コミュニティによるWBA開発

コミュニティによるWBA開発は、WBAアプローチにおいて汎用人工知能(AGI)への到達を加速する有力な選択肢と考えています。

全脳アーキテクチャ中心仮説により、研究開発アプローチを脳器官モジュールの研究開発脳型認知アーキテクチャの研究開発の二つに分解できることにより、多くのエンジニアにより①脳器官モジュールを分散共同開発することが可能になり、つまりはコミュニティによる開発が可能になります。

こうした状況を創りだすためには、脳全体統合環境の開発として、機械学習結合環境脳全体のモジュール構成情報などを準備する必要があります。これにより、個別に作られた脳器官モジュールが全体として動作し、さらにモジュールの共有/流通・組み換えが可能になります。

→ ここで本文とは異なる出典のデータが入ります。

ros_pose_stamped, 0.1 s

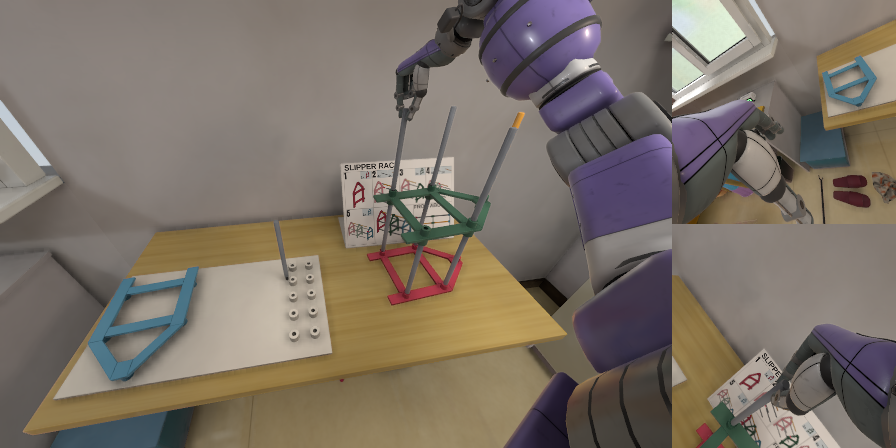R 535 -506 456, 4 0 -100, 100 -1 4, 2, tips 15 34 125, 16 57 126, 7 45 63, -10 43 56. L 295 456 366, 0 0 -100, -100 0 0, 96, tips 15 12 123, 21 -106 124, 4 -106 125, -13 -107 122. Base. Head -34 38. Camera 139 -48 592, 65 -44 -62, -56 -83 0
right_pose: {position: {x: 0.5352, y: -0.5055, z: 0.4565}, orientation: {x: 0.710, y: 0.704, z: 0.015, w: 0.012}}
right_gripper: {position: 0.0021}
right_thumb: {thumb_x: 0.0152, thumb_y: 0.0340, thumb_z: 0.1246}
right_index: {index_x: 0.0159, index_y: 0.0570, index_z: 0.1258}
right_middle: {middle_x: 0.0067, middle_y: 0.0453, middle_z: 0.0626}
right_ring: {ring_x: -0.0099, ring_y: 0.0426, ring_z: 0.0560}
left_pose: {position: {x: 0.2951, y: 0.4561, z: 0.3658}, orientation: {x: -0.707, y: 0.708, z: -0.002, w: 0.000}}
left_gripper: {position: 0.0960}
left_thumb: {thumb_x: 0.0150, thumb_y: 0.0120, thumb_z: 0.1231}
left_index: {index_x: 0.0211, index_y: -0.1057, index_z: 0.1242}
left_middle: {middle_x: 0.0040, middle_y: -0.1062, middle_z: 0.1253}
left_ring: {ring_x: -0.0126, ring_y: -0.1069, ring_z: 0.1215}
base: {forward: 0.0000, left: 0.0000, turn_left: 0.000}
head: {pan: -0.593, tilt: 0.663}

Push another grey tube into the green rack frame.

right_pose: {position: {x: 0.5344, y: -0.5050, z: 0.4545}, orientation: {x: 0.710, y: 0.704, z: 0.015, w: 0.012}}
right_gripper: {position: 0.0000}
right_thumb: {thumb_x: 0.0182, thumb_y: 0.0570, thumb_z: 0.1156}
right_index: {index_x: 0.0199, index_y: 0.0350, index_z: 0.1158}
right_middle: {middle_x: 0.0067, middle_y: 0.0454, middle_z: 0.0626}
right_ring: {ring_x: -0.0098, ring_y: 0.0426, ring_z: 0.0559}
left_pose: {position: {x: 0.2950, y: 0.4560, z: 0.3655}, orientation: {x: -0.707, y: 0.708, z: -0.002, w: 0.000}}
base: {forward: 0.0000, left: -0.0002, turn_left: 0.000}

図 1: User Generated Contentsのような形でのWBA開発を目指す

開発規模についての考察

コミュニティによるWBA開発の組織面での全体像としては、全脳アーキテクチャ中心仮説における脳器官モジュールの研究開発の規模が圧倒的に大規模化することを期待しています。一方で脳器官モジュールを統合する脳全体統合環境の開発は脳全体の構造に学んだ認知アーキテクチャ(つまり脳全体のモジュール構成情報)として、脳器官モジュールを統合するための機械学習結合環境の研究開発が必要となります。

コミュニティによるWBA開発とWBAIとの関わり

NPO法人 全脳アーキテクチャ・イニシアティブ(WBAI)においては、WBAアプローチのミッション・ステートメントを実現するために全脳アーキテクチャ中心仮説を起点として、

エンジニアを中心としたコミュニティにおいて、分散的かつオープンに開発をおこなうこと

を目指しています。この背景として、社会が汎用人工知能(AGI)技術のもたらす変化に備え、なおかつ、人類が技術の恩恵を共有しうる技術開発の姿が国際的に模索され始めていることがあります。そこで公益性を重視したNPO法人としては、上記のように開かれた研究開発コミュニティが主導した形で、汎用人工知能(AGI)が実現されることが人類社会にとって最善であると考えています。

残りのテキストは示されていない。